Stringent targets under BASIX have been gradually introduced over the past two years, and on 1 July the energy reduction targets for new homes will increase to 40% from 25%.
“In practical terms, currently one in four homes has a solar hot water system, but with the new legislation this will probably increase to three in four. [The changes] will also lead to better design choices, including more use of glazing and shading,” says Bruce Taper, director of sustainability, Department of Planning.
BASIX-compliant households in NSW will save around $300–600 per year on energy bills. If you were to plough these savings back into your mortgage each year, this could save you upwards of $10,000 in interest payments over its lifespan.
You don’t necessarily have to renovate to save energy. While it is obviously easier to access the roof space to lay down insulation batts if you are putting on a second storey, you can install a range of other fittings yourself.
“Insulation is not just fluffy batts,” says Kristin Tomkins, Housing Industry Association deputy director residential development. “Think of your house as a box. You should be able to properly close it up and seal it so you can heat it effectively in winter. You can buy door and window seals from Bunning’s and put them in on a Saturday afternoon.”
Installing water saving devices need not cost you an arm and a leg either, Tomkins says. “You can install flow regulators in taps and showers. They are a small plastic disc, and cost around $3. You don’t need a new shower or tap head, you just unscrew your existing tap, and place the disc in between the tap and the wall.”
Lighting, which accounts for 10% of household energy use, can also be cheaply converted, Taper says. “If you’re not renovating, the most cost-effective things you can add include a good hot water system and energy efficient lighting – this will save you 10–15% off your power bill alone.”
If you’re able to wear higher up-front costs and want to make savings on your utility bills over the longer term, Tomkins says that you should first assess your hot water source. “Is your hot water service efficient?
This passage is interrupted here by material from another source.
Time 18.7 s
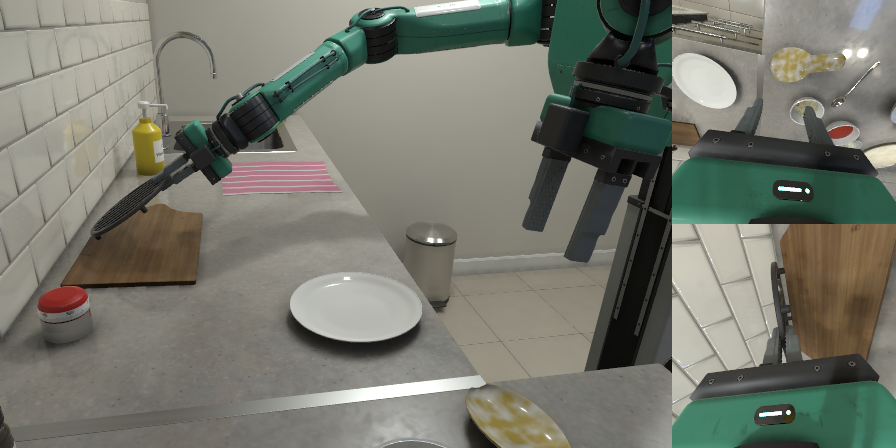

You could look at installing a solar hot water system. Although there is a slightly higher up-front cost, running costs are greatly reduced so it should pay for itself after a few years. If you have airconditioning, you could look at zoning the areas in your house, so you can effectively cool just the zone you are living in.”
Rainwater tanks, which collect run-off from your roof, are an ideal source of water to use in the garden or swimming pool. Given that 60% of our water is used for outdoor purposes, and with the rebates that many water authorities now offer, rainwater tanks can bring your water bills right down.
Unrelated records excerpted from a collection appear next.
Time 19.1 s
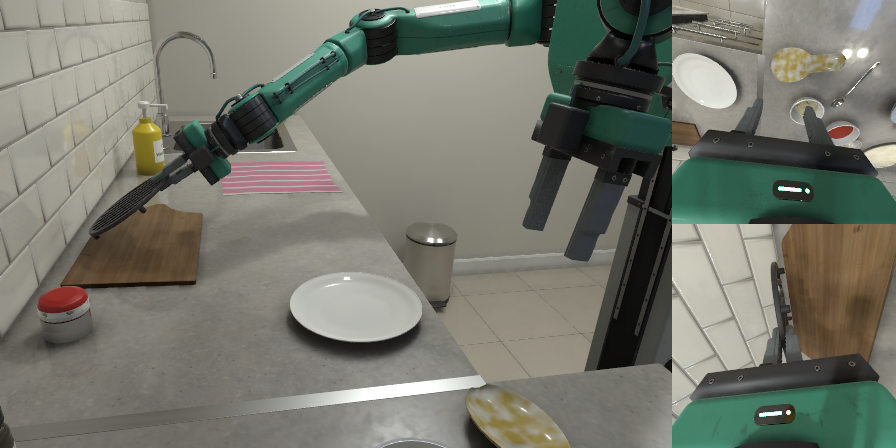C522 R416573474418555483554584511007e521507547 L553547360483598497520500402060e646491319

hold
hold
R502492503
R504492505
Adding shading devices will not only save you money on heating and cooling, but will also improve the comfort of your home, Tomkins says. “If you have good passive solar design with awnings or eaves on the north and west aspects of your house, you can reduce solar heat gain. If you place them at the correct angle, it’s possible to attract the winter sun, while blocking out summer sun.”
What if I’m renovating?
For any major alteration or addition, it’s a good idea to initially consult the experts. “If you’re renovating, get some design advice from a recognised architect who’s had some experience in environmentally sustainable design. What features you decide to go with will depend on your home’s orientation,” Taper says.
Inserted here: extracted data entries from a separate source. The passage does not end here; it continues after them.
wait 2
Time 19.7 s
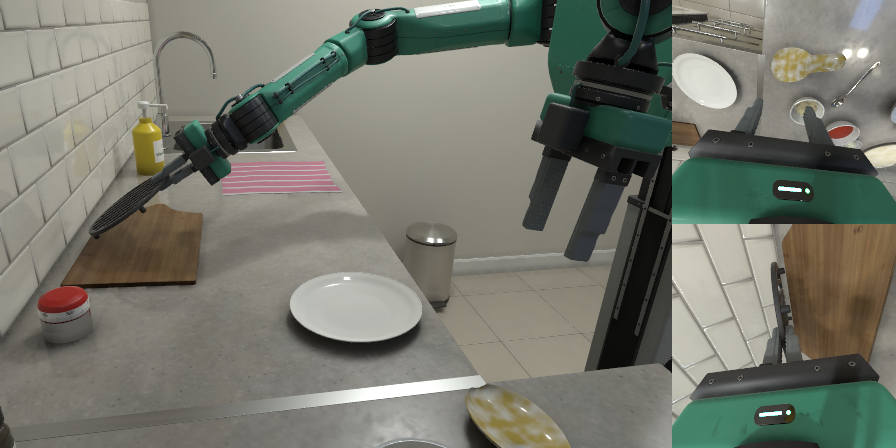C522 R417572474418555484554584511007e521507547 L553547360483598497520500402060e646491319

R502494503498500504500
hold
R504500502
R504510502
“The placement of new rooms can improve thermal comfort of the existing house, by providing shading to the adjacent rooms,” Tomkins adds. “New external walls should have insulation, and any new water rooms can include water efficient tap ware or toilets.” If you’re in NSW, BASIX will apply to those renovating or extending an existing home from 1 July.
Options abound for improving the comfort of your home, reducing reliance on artificial heating and cooling. You needn’t rip apart walls, or shell out thousands of dollars to enjoy energy and water savings, and a temperate internal climate. What’s more, reinvesting the money you save back into your mortgage will enable you to own your green-friendly home that much sooner!